This is a radical rethinking of the nature of consciousness. "The Ego Tunnel", a major work from one of the brightest of the new generation of philosophers of mind, proposes a simple yet radical rethinking of the nature of consciousness and a fascinating and controversial exploration of what it implies. We're used to thinking of the self's relation to the world as a dyad-the inner me as opposed to the outer world. This model assumes that what we're perceiving when we experience the world is actually the world. It's almost impossible to escape a sort of naive realism when you employ this model, since the alternative is that the world outside yourself is a dream. Thomas Metzinger's model, however, based on the increasingly sophisticated and bizarre findings of neuroscience, is different. There is an outside world and an inner, unconscious mind, but we directly perceive neither. Instead, both our outward perceptions and our inward consciousness are a kind of interface, a membrane, between the mind and the world. Everything that we experience is 'a virtual self in a virtual reality'. This idea leads to a number of implications, scientific, ethical and pharmacological. If the interface is not 'real' then why and how did it evolve? How does the mind construct it? What does it mean to manipulate it? Do we still have souls, free will, personal autonomy and moral accountability, and if not, how can we retain institutions that assume all of these things? "The Ego Tunnel" is an indispensable guide to a new era when the science of the mind may displace evolution as the most controversial of the sciences.

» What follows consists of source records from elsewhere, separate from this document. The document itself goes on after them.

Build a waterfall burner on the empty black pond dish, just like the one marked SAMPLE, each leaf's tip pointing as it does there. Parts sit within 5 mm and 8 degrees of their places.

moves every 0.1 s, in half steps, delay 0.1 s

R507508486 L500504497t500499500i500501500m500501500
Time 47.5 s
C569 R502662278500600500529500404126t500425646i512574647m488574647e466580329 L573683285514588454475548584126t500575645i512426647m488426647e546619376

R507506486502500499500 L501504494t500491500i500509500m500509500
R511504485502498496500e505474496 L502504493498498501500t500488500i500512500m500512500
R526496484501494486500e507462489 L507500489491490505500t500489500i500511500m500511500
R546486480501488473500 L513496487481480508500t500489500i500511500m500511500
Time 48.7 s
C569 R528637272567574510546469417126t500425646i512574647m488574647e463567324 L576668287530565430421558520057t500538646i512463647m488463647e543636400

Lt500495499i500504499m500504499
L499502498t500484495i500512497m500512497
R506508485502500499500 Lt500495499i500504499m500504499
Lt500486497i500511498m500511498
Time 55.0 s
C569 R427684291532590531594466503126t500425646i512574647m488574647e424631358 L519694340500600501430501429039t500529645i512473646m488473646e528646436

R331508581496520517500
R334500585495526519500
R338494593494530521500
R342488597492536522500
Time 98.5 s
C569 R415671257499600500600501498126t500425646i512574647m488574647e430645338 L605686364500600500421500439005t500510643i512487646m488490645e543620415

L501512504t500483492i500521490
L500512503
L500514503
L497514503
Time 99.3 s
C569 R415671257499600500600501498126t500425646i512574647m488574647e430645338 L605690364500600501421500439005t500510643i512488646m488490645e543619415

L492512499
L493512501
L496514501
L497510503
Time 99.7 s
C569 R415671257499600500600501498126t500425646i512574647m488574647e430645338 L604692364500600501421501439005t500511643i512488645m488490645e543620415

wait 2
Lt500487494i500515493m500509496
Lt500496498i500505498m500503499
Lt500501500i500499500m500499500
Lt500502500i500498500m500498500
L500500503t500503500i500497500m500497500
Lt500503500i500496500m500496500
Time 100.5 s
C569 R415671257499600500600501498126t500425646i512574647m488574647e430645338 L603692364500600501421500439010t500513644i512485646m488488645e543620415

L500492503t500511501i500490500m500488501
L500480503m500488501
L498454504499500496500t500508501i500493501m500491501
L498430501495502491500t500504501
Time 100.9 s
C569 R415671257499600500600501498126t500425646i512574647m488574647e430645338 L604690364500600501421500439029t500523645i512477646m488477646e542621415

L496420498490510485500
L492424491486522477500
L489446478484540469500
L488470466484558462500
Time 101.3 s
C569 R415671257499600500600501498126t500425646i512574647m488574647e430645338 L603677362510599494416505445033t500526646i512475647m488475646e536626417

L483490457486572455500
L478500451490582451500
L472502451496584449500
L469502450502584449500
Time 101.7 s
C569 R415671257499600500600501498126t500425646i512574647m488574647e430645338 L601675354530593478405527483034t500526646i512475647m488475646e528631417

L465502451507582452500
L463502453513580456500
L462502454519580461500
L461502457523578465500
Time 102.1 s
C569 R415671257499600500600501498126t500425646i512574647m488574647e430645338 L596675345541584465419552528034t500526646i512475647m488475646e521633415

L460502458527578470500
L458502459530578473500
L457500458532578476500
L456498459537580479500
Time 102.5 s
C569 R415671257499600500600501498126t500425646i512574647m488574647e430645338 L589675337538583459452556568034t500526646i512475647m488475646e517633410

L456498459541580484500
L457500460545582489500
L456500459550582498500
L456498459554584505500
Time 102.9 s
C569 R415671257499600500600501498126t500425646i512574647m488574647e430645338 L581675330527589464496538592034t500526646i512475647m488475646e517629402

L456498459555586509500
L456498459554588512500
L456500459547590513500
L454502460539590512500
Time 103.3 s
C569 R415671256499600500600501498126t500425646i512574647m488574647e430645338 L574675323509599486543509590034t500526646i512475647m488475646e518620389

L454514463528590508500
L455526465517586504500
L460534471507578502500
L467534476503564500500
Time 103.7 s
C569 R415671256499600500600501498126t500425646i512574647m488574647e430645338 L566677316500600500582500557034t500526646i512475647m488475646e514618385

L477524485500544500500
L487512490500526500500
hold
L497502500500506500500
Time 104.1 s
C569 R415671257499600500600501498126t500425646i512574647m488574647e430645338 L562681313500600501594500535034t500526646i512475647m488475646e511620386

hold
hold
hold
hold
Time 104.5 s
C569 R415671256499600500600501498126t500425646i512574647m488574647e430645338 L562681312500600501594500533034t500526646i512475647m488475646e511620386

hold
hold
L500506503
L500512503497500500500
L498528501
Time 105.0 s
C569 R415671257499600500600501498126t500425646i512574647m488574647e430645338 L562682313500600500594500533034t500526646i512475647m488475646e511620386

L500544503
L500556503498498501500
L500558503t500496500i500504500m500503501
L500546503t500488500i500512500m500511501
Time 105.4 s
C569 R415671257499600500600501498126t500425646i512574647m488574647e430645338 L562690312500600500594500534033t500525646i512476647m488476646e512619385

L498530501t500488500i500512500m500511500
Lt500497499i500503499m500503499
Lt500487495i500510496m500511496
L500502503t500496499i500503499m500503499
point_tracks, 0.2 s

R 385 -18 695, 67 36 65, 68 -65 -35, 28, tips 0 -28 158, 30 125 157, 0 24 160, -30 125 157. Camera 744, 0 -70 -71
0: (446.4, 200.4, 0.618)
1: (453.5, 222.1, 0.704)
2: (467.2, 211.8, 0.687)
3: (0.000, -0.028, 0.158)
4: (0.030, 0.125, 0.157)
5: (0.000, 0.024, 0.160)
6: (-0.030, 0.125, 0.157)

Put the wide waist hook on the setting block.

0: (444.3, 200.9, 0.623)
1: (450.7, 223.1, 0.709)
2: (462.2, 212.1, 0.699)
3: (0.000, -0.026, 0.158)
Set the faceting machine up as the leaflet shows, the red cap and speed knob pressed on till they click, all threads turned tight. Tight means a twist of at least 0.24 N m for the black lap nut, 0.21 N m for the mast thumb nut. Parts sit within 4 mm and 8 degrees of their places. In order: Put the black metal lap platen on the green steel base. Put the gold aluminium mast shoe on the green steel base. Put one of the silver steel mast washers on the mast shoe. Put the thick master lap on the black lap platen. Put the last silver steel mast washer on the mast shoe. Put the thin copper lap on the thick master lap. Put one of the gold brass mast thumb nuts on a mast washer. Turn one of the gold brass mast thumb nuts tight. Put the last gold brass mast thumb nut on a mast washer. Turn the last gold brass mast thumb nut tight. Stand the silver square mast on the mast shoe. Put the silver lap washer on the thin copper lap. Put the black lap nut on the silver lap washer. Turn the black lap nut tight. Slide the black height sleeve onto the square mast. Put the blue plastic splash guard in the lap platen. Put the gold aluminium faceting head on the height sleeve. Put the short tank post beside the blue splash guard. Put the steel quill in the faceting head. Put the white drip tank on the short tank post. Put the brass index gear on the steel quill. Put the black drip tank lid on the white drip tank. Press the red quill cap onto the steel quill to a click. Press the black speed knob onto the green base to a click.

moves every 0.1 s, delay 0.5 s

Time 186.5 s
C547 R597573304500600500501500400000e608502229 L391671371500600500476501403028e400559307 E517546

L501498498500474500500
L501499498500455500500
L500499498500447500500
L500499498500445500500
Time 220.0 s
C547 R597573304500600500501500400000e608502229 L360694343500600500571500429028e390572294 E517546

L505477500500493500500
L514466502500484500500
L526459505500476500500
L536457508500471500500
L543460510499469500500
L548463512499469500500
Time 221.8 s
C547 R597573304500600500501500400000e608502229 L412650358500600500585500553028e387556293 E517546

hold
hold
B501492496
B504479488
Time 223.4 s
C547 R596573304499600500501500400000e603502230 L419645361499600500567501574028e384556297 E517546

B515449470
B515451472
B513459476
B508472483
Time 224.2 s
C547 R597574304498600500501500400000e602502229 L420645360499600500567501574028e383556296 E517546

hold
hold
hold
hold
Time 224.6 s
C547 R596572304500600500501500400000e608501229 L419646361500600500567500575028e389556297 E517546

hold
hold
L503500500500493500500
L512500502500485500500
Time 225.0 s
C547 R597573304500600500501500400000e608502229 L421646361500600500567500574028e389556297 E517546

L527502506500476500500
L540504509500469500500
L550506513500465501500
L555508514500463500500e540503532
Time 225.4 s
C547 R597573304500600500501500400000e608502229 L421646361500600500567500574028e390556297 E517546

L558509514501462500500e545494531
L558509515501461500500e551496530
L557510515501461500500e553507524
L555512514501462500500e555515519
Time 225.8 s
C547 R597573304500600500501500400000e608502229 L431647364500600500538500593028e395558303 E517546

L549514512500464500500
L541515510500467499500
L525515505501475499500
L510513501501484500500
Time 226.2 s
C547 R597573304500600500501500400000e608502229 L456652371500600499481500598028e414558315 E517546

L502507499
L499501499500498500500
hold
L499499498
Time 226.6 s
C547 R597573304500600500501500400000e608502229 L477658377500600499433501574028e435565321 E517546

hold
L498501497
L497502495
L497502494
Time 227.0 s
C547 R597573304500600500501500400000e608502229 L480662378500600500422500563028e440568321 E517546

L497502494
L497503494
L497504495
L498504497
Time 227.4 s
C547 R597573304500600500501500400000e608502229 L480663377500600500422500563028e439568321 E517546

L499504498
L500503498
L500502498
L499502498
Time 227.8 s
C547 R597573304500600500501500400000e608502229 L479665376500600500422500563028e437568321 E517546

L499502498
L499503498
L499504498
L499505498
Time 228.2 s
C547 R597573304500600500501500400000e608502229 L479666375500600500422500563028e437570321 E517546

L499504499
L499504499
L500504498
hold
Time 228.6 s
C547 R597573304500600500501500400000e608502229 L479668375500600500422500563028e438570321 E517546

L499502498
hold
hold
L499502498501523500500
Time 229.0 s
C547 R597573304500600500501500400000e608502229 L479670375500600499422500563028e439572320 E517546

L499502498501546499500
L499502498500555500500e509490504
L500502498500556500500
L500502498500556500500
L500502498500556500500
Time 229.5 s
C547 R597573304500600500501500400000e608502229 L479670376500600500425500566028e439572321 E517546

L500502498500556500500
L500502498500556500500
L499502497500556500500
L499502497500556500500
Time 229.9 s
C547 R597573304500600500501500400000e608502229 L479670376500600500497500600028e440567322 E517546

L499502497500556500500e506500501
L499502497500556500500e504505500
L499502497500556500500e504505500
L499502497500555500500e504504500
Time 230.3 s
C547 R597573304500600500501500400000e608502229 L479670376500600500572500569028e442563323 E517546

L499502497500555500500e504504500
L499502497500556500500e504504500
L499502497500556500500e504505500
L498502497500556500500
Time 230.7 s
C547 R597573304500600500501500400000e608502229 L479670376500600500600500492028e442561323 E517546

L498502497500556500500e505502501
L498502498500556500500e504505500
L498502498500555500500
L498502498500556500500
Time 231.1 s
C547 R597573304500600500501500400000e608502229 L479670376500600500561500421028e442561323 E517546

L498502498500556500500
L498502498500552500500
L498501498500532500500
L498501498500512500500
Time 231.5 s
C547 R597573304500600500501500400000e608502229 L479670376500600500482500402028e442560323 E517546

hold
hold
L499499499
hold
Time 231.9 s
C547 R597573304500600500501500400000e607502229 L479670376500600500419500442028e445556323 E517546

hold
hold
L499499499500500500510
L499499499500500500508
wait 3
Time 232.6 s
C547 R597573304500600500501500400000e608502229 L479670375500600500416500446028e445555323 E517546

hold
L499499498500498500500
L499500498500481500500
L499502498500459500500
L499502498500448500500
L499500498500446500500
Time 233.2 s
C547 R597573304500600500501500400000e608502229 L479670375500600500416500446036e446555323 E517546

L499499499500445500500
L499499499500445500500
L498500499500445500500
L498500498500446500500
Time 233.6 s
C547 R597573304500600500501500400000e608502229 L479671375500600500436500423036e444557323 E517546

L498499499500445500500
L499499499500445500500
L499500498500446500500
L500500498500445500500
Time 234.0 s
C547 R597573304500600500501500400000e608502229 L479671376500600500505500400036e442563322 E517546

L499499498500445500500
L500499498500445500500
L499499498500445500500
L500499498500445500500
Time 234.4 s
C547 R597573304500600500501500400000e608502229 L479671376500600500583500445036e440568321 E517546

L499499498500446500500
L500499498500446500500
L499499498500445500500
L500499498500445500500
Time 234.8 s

Thomas Metzinger (*1958 in Frankfurt am Main, Germany) is currently Professor of Theoretical Philosophy at the Johannes Gutenberg-Universität Mainz and an Adjunct Fellow at the Frankfurt Institute for Advanced Study.
In 2008 he received a one-year Fellowship at the Wissenschaftskolleg zu Berlin (Berlin Institute for Advanced Study), is past president of the German Cognitive Science Society and was president of the Association for the Scientific Study of Consciousness from 2009 to 2010.
His focus of research lies in analytical philosophy of mind, philosophy of science and philosophical aspects of the neuro- and cognitive sciences as well as connections between ethics, philosophy of mind and anthropology.
In the English language, he has edited two collections on consciousness ("Conscious Experience", Paderborn: mentis & Thorverton, UK: Imprint Academic, 1995; "Neural Correlates of Consciousness", Cambridge, MA: MIT Press, 2000) and one major scientific monograph developing a comprehensive, interdisciplinary theory about consciousness, the phenomenal self, and the first-person perspective ("Being No One - The Self-Model Theory of Subjectivity", Cambridge, MA: MIT Press, 2003).
In 2009, he published a popular book, which addresses a wider audience and also discusses the ethical, cultural and social consequences of consciousness research ("The Ego Tunnel - The Science of the Mind and the Myth of the Self", New York: Basic Books).